Custom Policies (OPA CLI Fallback):
To use your own custom policy instead of the built-in policies, set the environment variable:
export CONTAINERIZATION_ASSIST_POLICY_PATH=/path/to/your/policy.regoOr use the CLI flag:
containerization-assist-mcp --config /path/to/your/policy.regoAutomatic Fallback Behavior:
The loader automatically:
- Checks for pre-compiled WASM bundle (fast path)

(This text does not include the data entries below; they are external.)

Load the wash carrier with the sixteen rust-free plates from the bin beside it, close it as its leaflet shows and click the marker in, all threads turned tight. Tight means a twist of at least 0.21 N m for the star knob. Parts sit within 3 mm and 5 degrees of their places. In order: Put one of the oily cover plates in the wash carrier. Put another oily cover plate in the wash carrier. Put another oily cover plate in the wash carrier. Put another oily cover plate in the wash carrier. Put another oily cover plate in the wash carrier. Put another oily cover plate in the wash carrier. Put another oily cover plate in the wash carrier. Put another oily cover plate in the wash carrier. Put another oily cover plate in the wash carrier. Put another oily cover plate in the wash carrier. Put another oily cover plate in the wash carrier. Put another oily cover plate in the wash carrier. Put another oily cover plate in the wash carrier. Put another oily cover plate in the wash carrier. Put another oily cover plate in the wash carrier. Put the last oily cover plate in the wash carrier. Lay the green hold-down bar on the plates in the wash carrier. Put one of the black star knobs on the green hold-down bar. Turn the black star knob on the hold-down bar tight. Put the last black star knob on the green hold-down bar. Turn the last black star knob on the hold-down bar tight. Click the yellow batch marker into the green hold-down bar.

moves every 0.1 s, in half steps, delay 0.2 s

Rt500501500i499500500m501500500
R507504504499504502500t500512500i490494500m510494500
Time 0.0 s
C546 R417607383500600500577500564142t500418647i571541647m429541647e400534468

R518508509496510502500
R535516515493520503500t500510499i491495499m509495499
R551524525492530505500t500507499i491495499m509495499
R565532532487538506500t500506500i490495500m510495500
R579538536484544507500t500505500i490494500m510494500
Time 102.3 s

- Falls back to OPA CLI for custom
.regofiles (requires OPA installed) - Logs which evaluation method is being used
Example Workflow for Custom Policies:
# Create your policy directory
mkdir -p ~/.containerization-assist
# Create your policy file (see examples below)
cat > ~/.containerization-assist/policy.rego << 'EOF'
package containerization.security
# Your custom rules here
EOF
# Set environment variable to use custom policy
export CONTAINERIZATION_ASSIST_POLICY_PATH=~/.containerization-assist/policy.rego
# Run the tool - your custom policy will now be enforced
containerization-assist-mcpNotes:
- Custom policy files trigger OPA CLI fallback (requires OPA installation)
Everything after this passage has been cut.